The Agents SDK was also open-sourced at the press conference, aiming to simplify the development, coordination and optimization process of AI agents.

It mainly includes the following core functions:

  • Multi-agent collaboration : Based on the Swarm framework upgrade, it supports the orchestration of multi-agent workflows.
  • Cross-model compatibility : Open source design allows integration of third-party models (such as Anthropic, Llama, etc.), and developers can freely choose the underlying LLM.
  • Small amount of code development : Pre-configured templates and SDK assistants are provided, and complex tasks (such as file search + network search linkage) can be started with only a few lines of code.
  • Enterprise-level expansion : Supports docking with traditional systems (such as legacy software without APIs) and achieves automated control through computer operation tools

Demo Case

An Agent case was demonstrated at the press conference, and the results looked very good.

The user name of the test simulation is Kevin, and he lives in Tokyo.

  1. First, use the "File Search Tool" to understand Kevin's clothing preference data and generate a dressing style.
  2. By calling the "Web Search Tool", store data near Tokyo is obtained and Patagonia stores are recommended.
  3. Use "computer operation tools" to automatically operate web pages to place orders, including clicking, filling out forms, etc.
  4. Finally, it also shows that the current agent pushes the return request to another customer service agent, allowing it to help the user complete the return.

Ambition

This time, OpenAI’s release is more of an application on the technical level. It may not look as cool as Manus, but I think there is a lot behind it.

For example, the Chat Completion API mentioned above may not be well known to those with a non-technical background, but it has actually become a standard feature of the big model API. Almost all mainstream big model APIs must be compatible with this specification, otherwise it will be very troublesome to use.

The Responses API is an upgrade of the Chat Completion API. It indicates OpenAI's ambition - perhaps all the intelligent agents we develop in the future need to follow this set of interface standards?

Conceptual distinction

The content of this release may be confused with several previous concepts, so a comparison is made here to facilitate everyone's understanding.

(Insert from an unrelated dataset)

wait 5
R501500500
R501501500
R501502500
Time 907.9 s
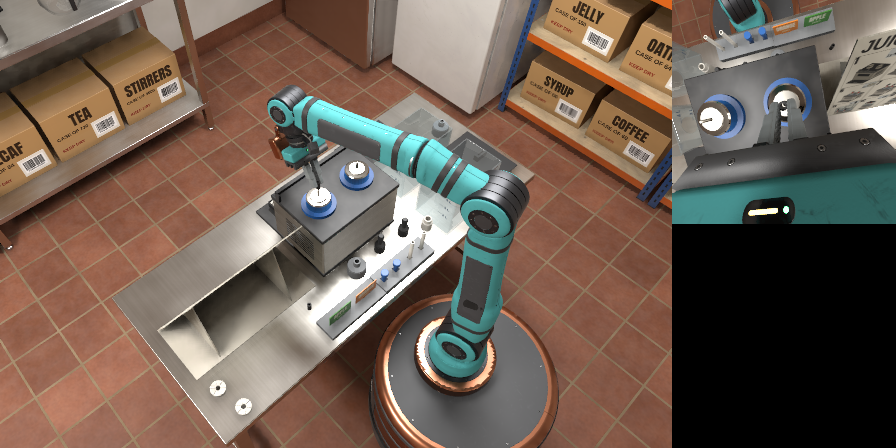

Responses API and Agents SDK

  • Responses API : interface layer, providing tool calling and task orchestration capabilities, such as web search and file retrieval;
  • Agents SDK : Framework layer, open source Python/Node.js library, supports multi-agent collaboration and process visualization monitoring.

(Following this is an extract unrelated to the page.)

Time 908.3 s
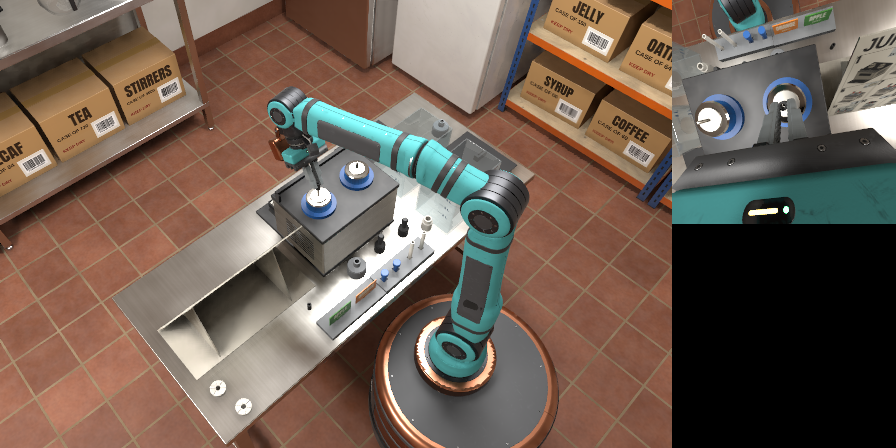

The relationship between the two is similar to that between "Lego parts" and "assembly instructions", the former provides functional atoms and the latter defines the collaboration rules.

Differences between Responses API and Operators

  • Operators : A specific agent (such as a browser plugin) based on the CUA model, focusing on end-user task execution;
  • Responses API : The underlying support layer provides tool calling and model scheduling capabilities for operators and other intelligent agents

GPTs and Assistants API

  • GPTs : Quickly deploy scenario-based AI services in a zero-code manner, similar to buttons in China.
  • Assistants API : Provides enterprise-level conversation management, multi-role collaboration, and tool calling capabilities through standard interfaces.

Summarize

Compared with Manus's focus on rapid application implementation and user experience optimization, OpenAI's release this time demonstrates its deep understanding and advance planning for the future development of AI.

This reminds us that while pursuing application innovation, we should also enhance the accumulation and layout of core technologies and regulatory standards.

After all, DeepSeek has made a good start, hasn't it?